當初寧婉冷睛瞧着這些大戶人家,看了許多事兒後並不肯全信,但是世情就是如此,並不是她能撼動的。
所以她覺得喜姐兒這輩子如果沒有嫁到那個賊就一定不會重回孃家。故而,越是這樣,她越是要提醒喜姐兒慎重。
而喜姐兒也聽了進去,不再如白日裡笑着反駁大家,十分堅定地說一定要嫁的話了。其實寧婉看着喜姐兒今日格外活潑,反覺出她的心裡是虛的,現在一問之下果然如此,就溫聲說:“只要你不願意,現在都還來得及。”
可是喜姐兒突然提高了聲音,“我不會悔的!”
“我可不想嫁給村裡的男子,每日裡下了田一身泥水一身汗,臭哄哄的惹人厭!更不想每日裡早上起來就開始做活兒,做飯、餵雞、餵豬、種園子、洗衣裳,到了農忙時還要到田裡送飯,甚至秋收時也要下田!”
“就是忙上一年,也不過混個衣食溫飽,每日裡吃着粗茶淡飯,殺一次雞買一次肉都是大事,過年了扯一身花布做衣裳就不得了,瑞泓豐的綾羅綢緞想也不要想,更甭提銀樓裡的首飾了!”
“這樣還要算是好的,村裡又有多少男人脾氣暴躁,越是日子難過就越是打老婆出氣,還有壞心眼的婆婆,刁蠻的小姑……”喜姐兒一氣說到了這裡,深深要吸了一口氣,“與其去了這樣的人家,我還不如嫁到趙家呢!”

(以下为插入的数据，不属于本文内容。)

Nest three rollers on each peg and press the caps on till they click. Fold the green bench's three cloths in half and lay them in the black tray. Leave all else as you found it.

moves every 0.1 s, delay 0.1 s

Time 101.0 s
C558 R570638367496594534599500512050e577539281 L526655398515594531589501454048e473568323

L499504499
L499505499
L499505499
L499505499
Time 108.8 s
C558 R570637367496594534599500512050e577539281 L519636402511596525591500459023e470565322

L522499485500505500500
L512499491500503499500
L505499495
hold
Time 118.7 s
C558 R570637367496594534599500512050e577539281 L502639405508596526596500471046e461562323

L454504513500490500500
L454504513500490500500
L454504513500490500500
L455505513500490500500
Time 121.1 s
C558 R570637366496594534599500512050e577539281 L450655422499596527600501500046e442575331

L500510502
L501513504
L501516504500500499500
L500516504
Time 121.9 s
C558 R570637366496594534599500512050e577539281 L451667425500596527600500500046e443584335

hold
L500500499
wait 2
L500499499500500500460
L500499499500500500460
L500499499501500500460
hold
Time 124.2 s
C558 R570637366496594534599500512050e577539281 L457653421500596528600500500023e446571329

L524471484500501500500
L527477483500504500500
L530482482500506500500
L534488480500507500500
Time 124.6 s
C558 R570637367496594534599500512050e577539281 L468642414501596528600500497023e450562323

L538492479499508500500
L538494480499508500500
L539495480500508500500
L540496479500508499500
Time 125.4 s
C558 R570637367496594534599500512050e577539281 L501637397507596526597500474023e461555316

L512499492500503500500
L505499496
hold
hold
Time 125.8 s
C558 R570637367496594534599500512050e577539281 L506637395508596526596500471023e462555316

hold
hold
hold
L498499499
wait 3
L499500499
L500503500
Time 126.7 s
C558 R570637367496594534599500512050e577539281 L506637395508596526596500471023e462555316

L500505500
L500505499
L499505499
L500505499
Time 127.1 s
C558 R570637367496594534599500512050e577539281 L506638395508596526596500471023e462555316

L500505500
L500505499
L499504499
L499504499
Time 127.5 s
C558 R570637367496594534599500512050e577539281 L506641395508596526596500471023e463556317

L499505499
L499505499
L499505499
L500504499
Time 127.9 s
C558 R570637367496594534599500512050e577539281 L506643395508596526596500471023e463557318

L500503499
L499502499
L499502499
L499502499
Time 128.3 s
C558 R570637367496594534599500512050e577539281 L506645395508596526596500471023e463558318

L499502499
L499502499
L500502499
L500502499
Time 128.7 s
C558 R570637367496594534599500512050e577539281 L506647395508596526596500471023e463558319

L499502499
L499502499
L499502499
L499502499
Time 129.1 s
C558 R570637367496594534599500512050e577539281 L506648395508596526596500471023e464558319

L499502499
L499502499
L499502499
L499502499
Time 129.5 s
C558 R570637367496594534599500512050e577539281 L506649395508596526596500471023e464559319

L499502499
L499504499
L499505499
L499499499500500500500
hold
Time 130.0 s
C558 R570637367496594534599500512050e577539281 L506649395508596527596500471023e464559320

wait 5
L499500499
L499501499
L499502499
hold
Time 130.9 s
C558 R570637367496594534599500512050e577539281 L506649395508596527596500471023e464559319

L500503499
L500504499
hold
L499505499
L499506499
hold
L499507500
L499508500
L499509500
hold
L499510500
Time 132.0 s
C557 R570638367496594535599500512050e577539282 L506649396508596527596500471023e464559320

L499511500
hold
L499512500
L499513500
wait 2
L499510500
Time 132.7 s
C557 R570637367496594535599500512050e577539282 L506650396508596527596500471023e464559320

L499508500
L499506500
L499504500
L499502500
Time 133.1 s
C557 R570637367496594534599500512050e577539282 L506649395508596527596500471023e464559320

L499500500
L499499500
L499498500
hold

“趙家的兒子是傻的不假,可是正是因爲他傻了,家裡才能由着我做主!”喜姐兒彷彿在勸寧婉,“趙太太因爲她的傻兒子,應該不敢對媳婦太過份的,”
然後她就更加堅信了,“趙太太的確是個好心人,她還告訴我,就是我反悔了她也不會生氣,畢竟她的兒子不是正常人。這樣通情達理的人,會對兒媳婦不好嗎?”
“婉兒你還不知道呢:趙太太真是個好心人,她知道我家裡窮就又幫我辦了嫁妝,悄悄在隨着聘禮送了回來,卻又不列在單子上,這份心意哪一家的婆婆能有?她還說過,趙家的家業雖然是要長房承襲的,但是家產卻不會少了二房的,而她的私房,卻是要多給二房一份,那時就都交給我……”
喜姐兒越說越覺得自己有道理,“若不是趙國茂有些毛病,趙太太會讓他娶我嗎?自然不會!他一定會娶一個官宦人家的女兒,我就是巴着給趙家做妾人家還未必願意呢!可是現在趙家是把我當成正經的少奶奶三媒六聘地拿轎子接到家裡,這是多大的體面!村裡又有多少人家的女子羨慕我呢!”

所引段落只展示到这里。